Als nächstes entfernen Sie PBS-TT, bevor Sie 100 Mikroliter des sekundären Antikörpers hinzufügen und zweieinhalb Tage bei vier Grad Celsius inkubieren. Nach der Inkubation den Überstand entfernen und zweimal mit PBS-TT waschen, bevor Sie vier Stunden lang mit 200 Mikrolitern PBS-TT inkubieren. Verwenden Sie für die Montage eine 200-Mikroliter-Pipette, übertragen Sie feste und gefärbte Sphäroide auf 500-Mikroliter-PCR-Röhrchen bei einem Röhrchen pro Zustand.

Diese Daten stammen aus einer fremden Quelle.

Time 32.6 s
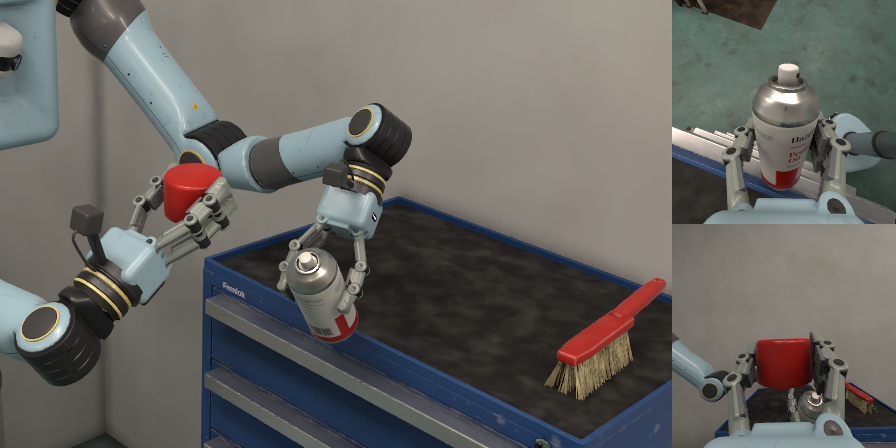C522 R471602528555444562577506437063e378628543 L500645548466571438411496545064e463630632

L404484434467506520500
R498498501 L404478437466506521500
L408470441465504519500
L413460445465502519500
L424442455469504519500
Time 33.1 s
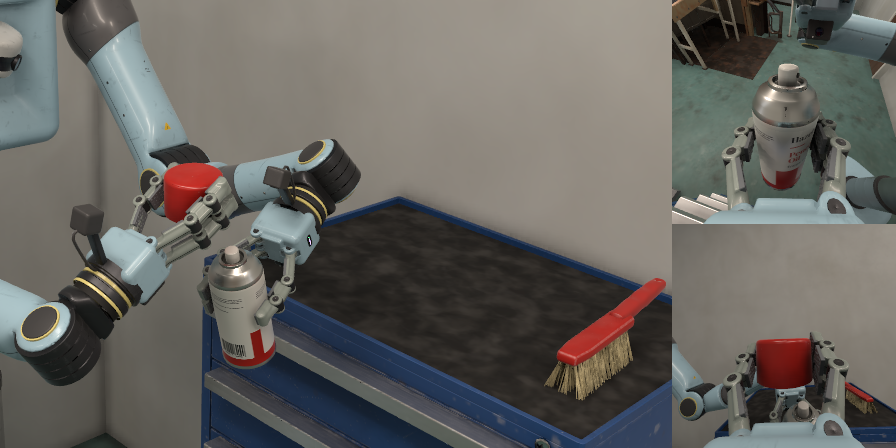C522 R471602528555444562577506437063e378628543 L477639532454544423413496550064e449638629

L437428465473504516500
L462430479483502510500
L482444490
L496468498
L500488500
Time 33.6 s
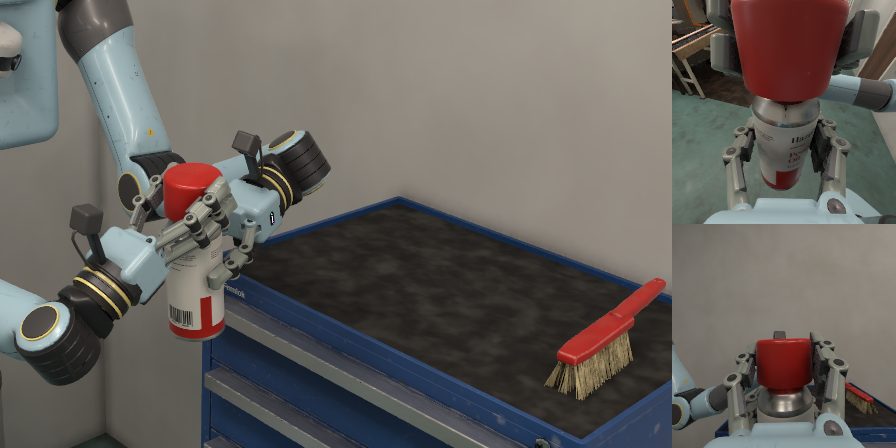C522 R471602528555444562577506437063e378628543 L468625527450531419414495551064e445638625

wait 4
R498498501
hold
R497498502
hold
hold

Ersetzen Sie die Lösung durch 200 Mikroliter 2% flüssiges Agarosegel und zentrifugieren Sie 30 Sekunden lang bei der schnellen Drehung bei der festen Höchstgeschwindigkeit bei Raumtemperatur. Die Sphäroide in 50 Mikroliter flüssiges Agarosegel einsaugen und in die Vertiefung einer 24-Well-Glasbodenplatte dosieren. Bevor das Gel aushärtet, trennen Sie die Sphäroide mit einer Pipettenspitze im umgebenden Gel und stellen Sie sicher, dass die Sphäroide mit Gel bedeckt sind.

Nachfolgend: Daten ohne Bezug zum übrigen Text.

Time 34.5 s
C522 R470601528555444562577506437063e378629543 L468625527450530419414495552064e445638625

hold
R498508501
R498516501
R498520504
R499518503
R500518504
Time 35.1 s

Als nächstes tauchen Sie das Gel ein, indem Sie 500 Mikroliter Reinigungslösung pro Vertiefung hinzufügen, und inkubieren Sie bei Raumtemperatur im Dunkeln für 24 Stunden vor der Bildgebung. Wählen Sie für die Bildgebung ein Objektiv mit einem Arbeitsabstand, der lang genug ist, um das gesamte Sphäroid einschließlich der Montagehöhe des Sphäroides im Gefäß zu erfassen. Um die Äquatorebene zu identifizieren, passen Sie den Fokus an, bis die größte Oberfläche in der XY-Ebene erreicht ist, und bilden Sie mit dem erforderlichen Laserleistungsprozentsatz, der Detektorspannung, der Verstärkung und dem Offset ab.
Stellen Sie für dreidimensionale Bilder den Anfang und das Ende der Sphäroide ein und wählen Sie die entsprechende Signalintensität in verschiedenen Z-Tiefen mithilfe der Einstellungen für die Z-Intensitätskorrektur. Diese Studie zeigt einen Vergleich von geklärten und nicht geklärten humanen Melanom-Sphäroiden von FUCCI im Vergleich zu PBS-montierten Sphäroide. Die Clearing-Lösung liefert Bilder mit hoher Klarheit und minimaler Größenverzerrung.
Die Clearing-Lösung ermöglicht außerdem eine hochauflösende Bildgebung von Details auf zellulärer Ebene tiefer in die Sphäroide ohne histologische Schnitte. Mit dreidimensionalen konfokalen Bildern können Details auf zellulärer Ebene in einer Tiefe von 200 Mikrometern erhalten werden. Weiterhin wird ein Vergleich zwischen kryogeschnittenem und geklärtem Lochsphäroid, gefärbt für Pimonidazol und p27kip1, gezeigt.
Die Pimonidazol-Färbung zeigt die hypoxische Region des Sphäroides, und die p27kip1-Färbung markiert den Zellzyklusstillstand und die DAPI-Kernfärbung. Tiefere Penetration und weniger Streuung ermöglichen eine verbesserte dreidimensionale Sphäroidstrukturdarstellung mit minimalem Lichtverlust. Die dreidimensionale Darstellung der mit DRAQ7 gefärbten FUCCI-Sphäroide wird gezeigt.
Die Clearing-Lösung hat nur minimale Auswirkungen auf die Sphäroidgröße. Der Durchmesser des Sphäroides wurde anhand einer Kugel mit der gleichen Querschnittsfläche wie das Sphäroid definiert. Es wurde beobachtet, dass die Sphäroide in den ersten sechs Stunden leicht an Größe zunahmen, was durch eine Umfangsfaltenänderung zwischen 2% und 6% angezeigt wird.Im Gegensatz dazu kehrten die Sphäroide nach 24 bis 72 Stunden zu einer Größe zurück, die ungefähr der entsprechenden Größe bei PBS-postparaformaldehyd-Fixierung entspricht.
Es ist wichtig, mindestens 24 Stunden vor der Bildgebung zu warten, damit die Reinigungslösung mit den Sphäroiden und dem Gel ausgeglichen ist. Dieses Protokoll ermöglicht es Praktikern, schnell Daten von einer großen Anzahl von Sphäroiden zu sammeln, was eine detaillierte quantitative mathematische und statistische Analyse ermöglicht, die detaillierte Einblicke in die Biologie bietet.